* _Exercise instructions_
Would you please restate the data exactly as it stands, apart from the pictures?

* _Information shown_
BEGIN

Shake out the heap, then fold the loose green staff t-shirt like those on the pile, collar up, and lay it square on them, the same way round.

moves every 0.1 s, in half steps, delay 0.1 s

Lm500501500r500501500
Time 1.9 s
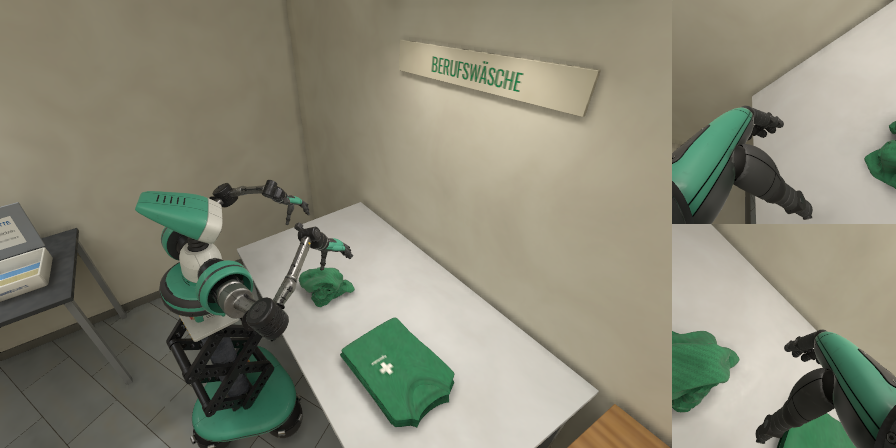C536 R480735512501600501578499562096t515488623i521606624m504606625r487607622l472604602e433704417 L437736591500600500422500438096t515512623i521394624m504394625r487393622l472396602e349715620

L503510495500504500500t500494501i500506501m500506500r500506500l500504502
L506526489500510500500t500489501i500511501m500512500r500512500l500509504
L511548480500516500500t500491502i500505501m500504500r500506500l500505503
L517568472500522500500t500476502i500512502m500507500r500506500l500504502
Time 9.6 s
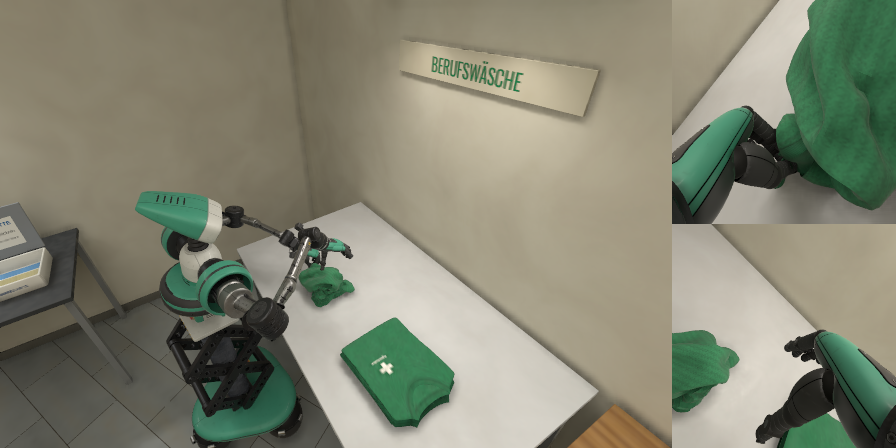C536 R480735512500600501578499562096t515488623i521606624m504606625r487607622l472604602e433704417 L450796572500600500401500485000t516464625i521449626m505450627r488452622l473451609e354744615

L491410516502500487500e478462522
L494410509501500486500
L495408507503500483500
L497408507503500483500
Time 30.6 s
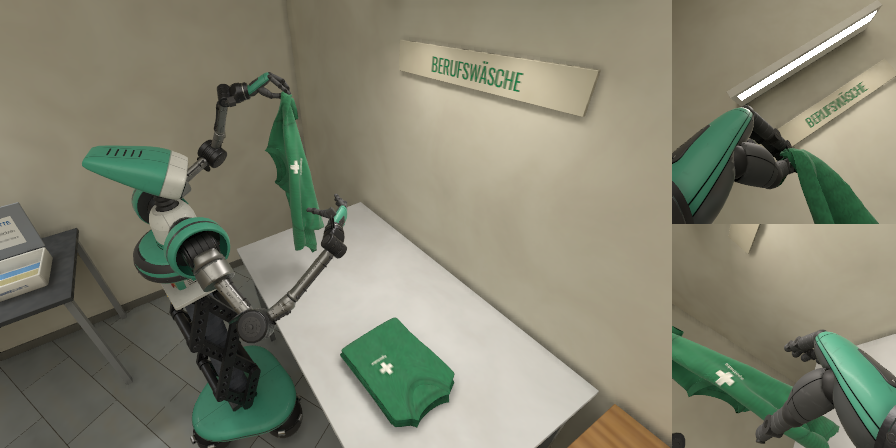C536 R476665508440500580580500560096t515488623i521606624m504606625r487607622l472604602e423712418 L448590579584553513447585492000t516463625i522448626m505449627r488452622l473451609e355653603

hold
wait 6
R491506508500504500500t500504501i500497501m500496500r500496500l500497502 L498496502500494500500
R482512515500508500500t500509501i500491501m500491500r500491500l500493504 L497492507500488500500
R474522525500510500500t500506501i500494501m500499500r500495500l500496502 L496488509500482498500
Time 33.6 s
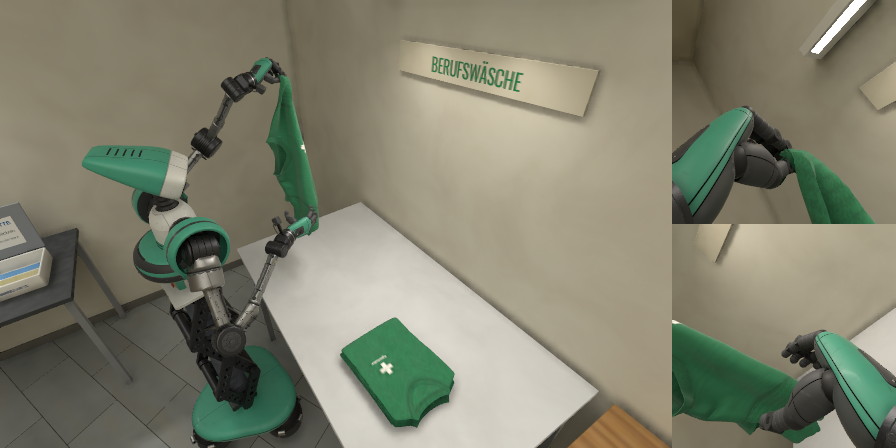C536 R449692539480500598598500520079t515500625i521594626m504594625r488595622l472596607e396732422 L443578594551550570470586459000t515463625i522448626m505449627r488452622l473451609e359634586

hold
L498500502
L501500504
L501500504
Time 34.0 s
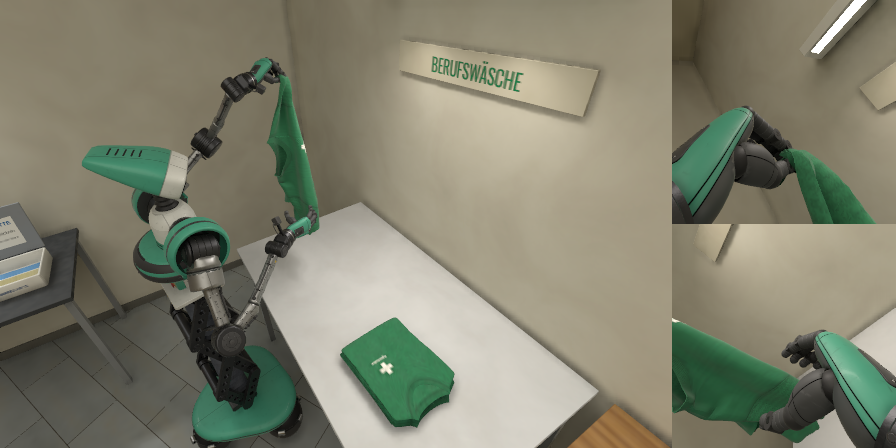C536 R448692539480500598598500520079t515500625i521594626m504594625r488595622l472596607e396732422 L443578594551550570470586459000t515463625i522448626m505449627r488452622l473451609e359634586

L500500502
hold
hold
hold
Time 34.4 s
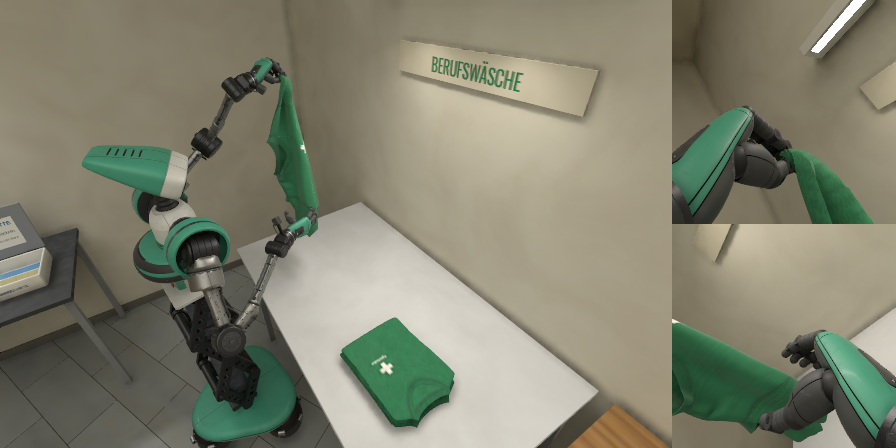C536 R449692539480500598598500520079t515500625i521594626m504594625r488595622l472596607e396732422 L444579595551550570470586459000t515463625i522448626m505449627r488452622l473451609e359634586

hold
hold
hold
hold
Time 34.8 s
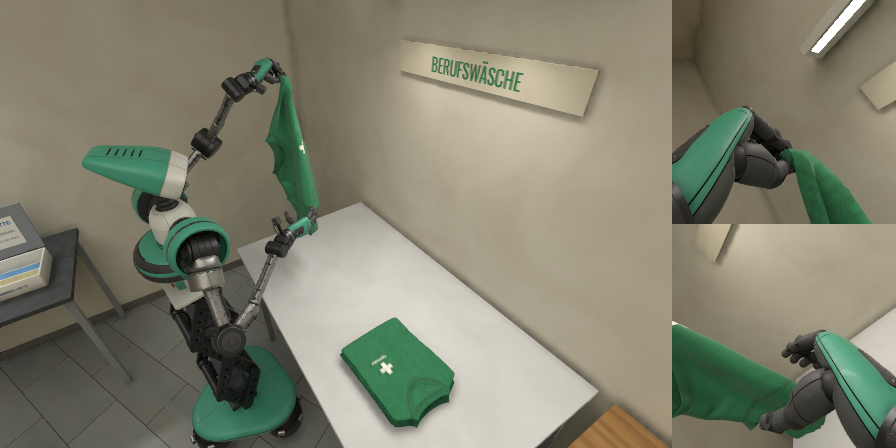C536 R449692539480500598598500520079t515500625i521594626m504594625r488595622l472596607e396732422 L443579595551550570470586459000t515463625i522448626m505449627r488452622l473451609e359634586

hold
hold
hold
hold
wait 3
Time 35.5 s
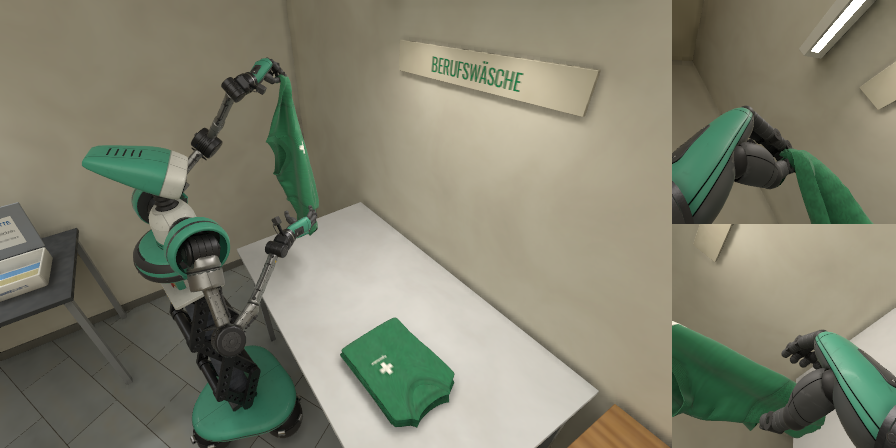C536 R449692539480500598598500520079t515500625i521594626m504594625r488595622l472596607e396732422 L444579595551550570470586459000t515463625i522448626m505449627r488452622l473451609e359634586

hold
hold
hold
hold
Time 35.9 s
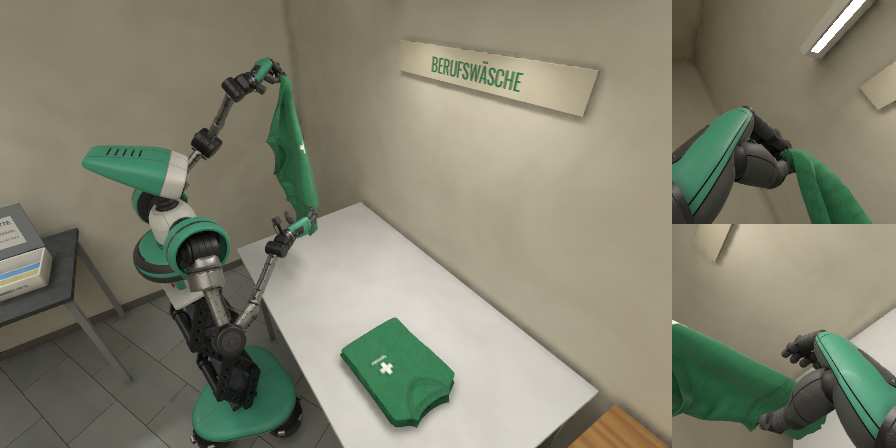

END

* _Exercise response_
Shake out the heap, then fold the loose green staff t-shirt like those on the pile, collar up, and lay it square on them, the same way round.

moves every 0.1 s, in half steps, delay 0.1 s

Lm500501500r500501500
Time 1.9 s
C536 R480735512501600501578499562096t515488623i521606624m504606625r487607622l472604602e433704417 L437736591500600500422500438096t515512623i521394624m504394625r487393622l472396602e349715620

L503510495500504500500t500494501i500506501m500506500r500506500l500504502
L506526489500510500500t500489501i500511501m500512500r500512500l500509504
L511548480500516500500t500491502i500505501m500504500r500506500l500505503
L517568472500522500500t500476502i500512502m500507500r500506500l500504502
Time 9.6 s
C536 R480735512500600501578499562096t515488623i521606624m504606625r487607622l472604602e433704417 L450796572500600500401500485000t516464625i521449626m505450627r488452622l473451609e354744615

L491410516502500487500e478462522
L494410509501500486500
L495408507503500483500
L497408507503500483500
Time 30.6 s
C536 R476665508440500580580500560096t515488623i521606624m504606625r487607622l472604602e423712418 L448590579584553513447585492000t516463625i522448626m505449627r488452622l473451609e355653603

hold
wait 6
R491506508500504500500t500504501i500497501m500496500r500496500l500497502 L498496502500494500500
R482512515500508500500t500509501i500491501m500491500r500491500l500493504 L497492507500488500500
R474522525500510500500t500506501i500494501m500499500r500495500l500496502 L496488509500482498500
Time 33.6 s
C536 R449692539480500598598500520079t515500625i521594626m504594625r488595622l472596607e396732422 L443578594551550570470586459000t515463625i522448626m505449627r488452622l473451609e359634586

hold
L498500502
L501500504
L501500504
Time 34.0 s
C536 R448692539480500598598500520079t515500625i521594626m504594625r488595622l472596607e396732422 L443578594551550570470586459000t515463625i522448626m505449627r488452622l473451609e359634586

L500500502
hold
hold
hold
Time 34.4 s
C536 R449692539480500598598500520079t515500625i521594626m504594625r488595622l472596607e396732422 L444579595551550570470586459000t515463625i522448626m505449627r488452622l473451609e359634586

hold
hold
hold
hold
Time 34.8 s
C536 R449692539480500598598500520079t515500625i521594626m504594625r488595622l472596607e396732422 L443579595551550570470586459000t515463625i522448626m505449627r488452622l473451609e359634586

hold
hold
hold
hold
wait 3
Time 35.5 s
C536 R449692539480500598598500520079t515500625i521594626m504594625r488595622l472596607e396732422 L444579595551550570470586459000t515463625i522448626m505449627r488452622l473451609e359634586

hold
hold
hold
hold
Time 35.9 s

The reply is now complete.